Traditionally, the Department of Justice (“DOJ”), the federal agency charged with prosecuting fraud against the federal government, has relied on sub-regulatory guidance in a variety of ways. However, in 2017 and 2018, the Trump Administration issued memoranda limiting the DOJ’s reliance on sub-regulatory guidance. Those memoranda added new review and approval conditions, and limited the DOJ’s publication of, and reliance on, agency guidance materials. 

When President Biden took office in January, he issued an Executive Order instructing agencies to remove any policies that were aimed at limiting regulatory action. Accordingly, Attorney General Merrick Garland issued a memorandum on July 1, 2021 formally rescinding the DOJ 2017 and 2018 memoranda, and restoring the DOJ’s traditional approach regarding the use of, and reliance on, sub-regulatory guidance (the “Garland Memo”). The DOJ Justice Manual will be revised to be consistent with the Garland Memo.

The Garland Memo states that, in the enforcement context, the DOJ may rely on relevant sub-regulatory guidance in any “appropriate and lawful circumstances, including when a guidance document may be entitled to deference or otherwise carry persuasive weight with respect to the meaning of the applicable legal requirements.” This applies to DOJ sub-regulatory guidance and sub-regulatory guidance issued by other agencies, such as CMS. Stakeholders may expect the DOJ will cite sub-regulatory guidance in litigation.

The Garland Memo also announces principles governing the DOJ’s issuance and use of its own sub-regulatory guidance:  

  • Although the DOJ’s guidance documents do not generally bind the public, the DOJ may use sub-regulatory guidance to outline its interpretation of binding regulations, statutes, and constitutional provisions. Stakeholders may expect sub-regulatory guidance to be labeled as “guidance” and provide citations to the source(s) of any binding legal requirements.

  • Internal guidance documents of the DOJ may be posted to its online portal.
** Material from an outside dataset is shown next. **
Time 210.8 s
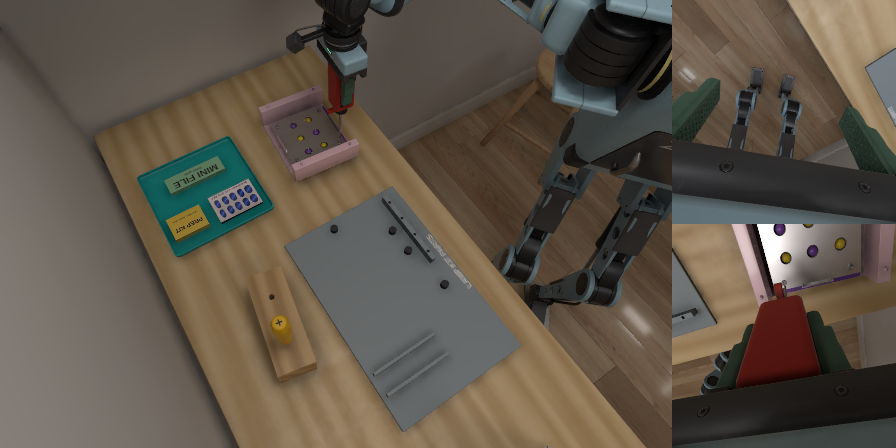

Stakeholders may expect each document to have a unique identifying number, and include issuance and revision dates. 

  • The Office of Legal Policy in the DOJ will be working with various components to ensure all of the DOJ sub-regulatory guidance documents are harmoniously drafted, such that no two documents create inconsistencies. 

The Garland Memo comes at a fortuitous time for law enforcement. With the barrage of government funds due to the COVID-19 pandemic, the DOJ is increasingly ramping up its enforcement efforts. Those that received Provider Relief Funds may recall that the terms and conditions of those monies, issued in the form of sub-regulatory guidance, were ever-changing in the early months of the pandemic. The Garland Memo allows the DOJ to site those terms and conditions, as dynamic as they were, in enforcement activities.